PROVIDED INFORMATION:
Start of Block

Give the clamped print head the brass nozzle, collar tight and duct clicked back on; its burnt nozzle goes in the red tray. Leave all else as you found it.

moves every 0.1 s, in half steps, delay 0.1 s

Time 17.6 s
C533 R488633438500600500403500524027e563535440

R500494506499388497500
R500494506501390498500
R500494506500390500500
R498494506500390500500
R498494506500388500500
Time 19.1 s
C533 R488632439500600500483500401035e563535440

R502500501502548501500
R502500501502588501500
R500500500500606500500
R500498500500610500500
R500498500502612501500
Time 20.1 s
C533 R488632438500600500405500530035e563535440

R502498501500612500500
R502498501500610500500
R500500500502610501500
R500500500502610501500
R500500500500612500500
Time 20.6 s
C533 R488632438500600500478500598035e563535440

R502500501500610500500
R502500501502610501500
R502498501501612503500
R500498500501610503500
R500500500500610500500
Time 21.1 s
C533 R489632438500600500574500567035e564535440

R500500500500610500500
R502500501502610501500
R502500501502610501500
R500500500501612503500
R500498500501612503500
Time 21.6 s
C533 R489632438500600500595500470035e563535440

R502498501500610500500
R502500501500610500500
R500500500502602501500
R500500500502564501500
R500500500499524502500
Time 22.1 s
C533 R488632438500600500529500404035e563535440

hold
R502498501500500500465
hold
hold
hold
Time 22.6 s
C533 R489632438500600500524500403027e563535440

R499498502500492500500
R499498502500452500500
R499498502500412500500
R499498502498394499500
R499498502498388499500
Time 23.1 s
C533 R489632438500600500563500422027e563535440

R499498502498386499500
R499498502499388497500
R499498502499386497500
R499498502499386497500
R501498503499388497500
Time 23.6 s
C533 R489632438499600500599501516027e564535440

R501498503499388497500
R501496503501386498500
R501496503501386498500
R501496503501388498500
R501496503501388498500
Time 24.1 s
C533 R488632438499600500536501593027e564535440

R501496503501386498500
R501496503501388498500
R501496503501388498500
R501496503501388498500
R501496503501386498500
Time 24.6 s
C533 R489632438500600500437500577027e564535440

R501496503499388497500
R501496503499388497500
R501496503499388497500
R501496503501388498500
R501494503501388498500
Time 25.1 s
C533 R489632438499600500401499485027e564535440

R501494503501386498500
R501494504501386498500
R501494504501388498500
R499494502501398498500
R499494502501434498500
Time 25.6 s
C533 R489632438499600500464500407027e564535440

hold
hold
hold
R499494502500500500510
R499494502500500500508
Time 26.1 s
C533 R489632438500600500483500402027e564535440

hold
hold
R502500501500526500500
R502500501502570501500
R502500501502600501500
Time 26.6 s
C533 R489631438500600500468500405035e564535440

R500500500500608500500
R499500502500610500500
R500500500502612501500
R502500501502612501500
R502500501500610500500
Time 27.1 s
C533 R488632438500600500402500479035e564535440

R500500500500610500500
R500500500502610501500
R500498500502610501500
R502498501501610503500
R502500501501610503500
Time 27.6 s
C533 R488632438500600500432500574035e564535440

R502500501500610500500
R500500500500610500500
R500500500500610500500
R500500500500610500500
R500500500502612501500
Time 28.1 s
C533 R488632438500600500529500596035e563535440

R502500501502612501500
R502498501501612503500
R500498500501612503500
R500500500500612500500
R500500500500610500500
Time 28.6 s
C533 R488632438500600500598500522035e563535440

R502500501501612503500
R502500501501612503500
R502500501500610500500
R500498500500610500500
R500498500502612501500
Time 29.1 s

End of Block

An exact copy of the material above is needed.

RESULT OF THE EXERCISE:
Give the clamped print head the brass nozzle, collar tight and duct clicked back on; its burnt nozzle goes in the red tray. Leave all else as you found it.

moves every 0.1 s, in half steps, delay 0.1 s

Time 17.6 s
C533 R488633438500600500403500524027e563535440

R500494506499388497500
R500494506501390498500
R500494506500390500500
R498494506500390500500
R498494506500388500500
Time 19.1 s
C533 R488632439500600500483500401035e563535440

R502500501502548501500
R502500501502588501500
R500500500500606500500
R500498500500610500500
R500498500502612501500
Time 20.1 s
C533 R488632438500600500405500530035e563535440

R502498501500612500500
R502498501500610500500
R500500500502610501500
R500500500502610501500
R500500500500612500500
Time 20.6 s
C533 R488632438500600500478500598035e563535440

R502500501500610500500
R502500501502610501500
R502498501501612503500
R500498500501610503500
R500500500500610500500
Time 21.1 s
C533 R489632438500600500574500567035e564535440

R500500500500610500500
R502500501502610501500
R502500501502610501500
R500500500501612503500
R500498500501612503500
Time 21.6 s
C533 R489632438500600500595500470035e563535440

R502498501500610500500
R502500501500610500500
R500500500502602501500
R500500500502564501500
R500500500499524502500
Time 22.1 s
C533 R488632438500600500529500404035e563535440

hold
R502498501500500500465
hold
hold
hold
Time 22.6 s
C533 R489632438500600500524500403027e563535440

R499498502500492500500
R499498502500452500500
R499498502500412500500
R499498502498394499500
R499498502498388499500
Time 23.1 s
C533 R489632438500600500563500422027e563535440

R499498502498386499500
R499498502499388497500
R499498502499386497500
R499498502499386497500
R501498503499388497500
Time 23.6 s
C533 R489632438499600500599501516027e564535440

R501498503499388497500
R501496503501386498500
R501496503501386498500
R501496503501388498500
R501496503501388498500
Time 24.1 s
C533 R488632438499600500536501593027e564535440

R501496503501386498500
R501496503501388498500
R501496503501388498500
R501496503501388498500
R501496503501386498500
Time 24.6 s
C533 R489632438500600500437500577027e564535440

R501496503499388497500
R501496503499388497500
R501496503499388497500
R501496503501388498500
R501494503501388498500
Time 25.1 s
C533 R489632438499600500401499485027e564535440

R501494503501386498500
R501494504501386498500
R501494504501388498500
R499494502501398498500
R499494502501434498500
Time 25.6 s
C533 R489632438499600500464500407027e564535440

hold
hold
hold
R499494502500500500510
R499494502500500500508
Time 26.1 s
C533 R489632438500600500483500402027e564535440

hold
hold
R502500501500526500500
R502500501502570501500
R502500501502600501500
Time 26.6 s
C533 R489631438500600500468500405035e564535440

R500500500500608500500
R499500502500610500500
R500500500502612501500
R502500501502612501500
R502500501500610500500
Time 27.1 s
C533 R488632438500600500402500479035e564535440

R500500500500610500500
R500500500502610501500
R500498500502610501500
R502498501501610503500
R502500501501610503500
Time 27.6 s
C533 R488632438500600500432500574035e564535440

R502500501500610500500
R500500500500610500500
R500500500500610500500
R500500500500610500500
R500500500502612501500
Time 28.1 s
C533 R488632438500600500529500596035e563535440

R502500501502612501500
R502498501501612503500
R500498500501612503500
R500500500500612500500
R500500500500610500500
Time 28.6 s
C533 R488632438500600500598500522035e563535440

R502500501501612503500
R502500501501612503500
R502500501500610500500
R500498500500610500500
R500498500502612501500
Time 29.1 s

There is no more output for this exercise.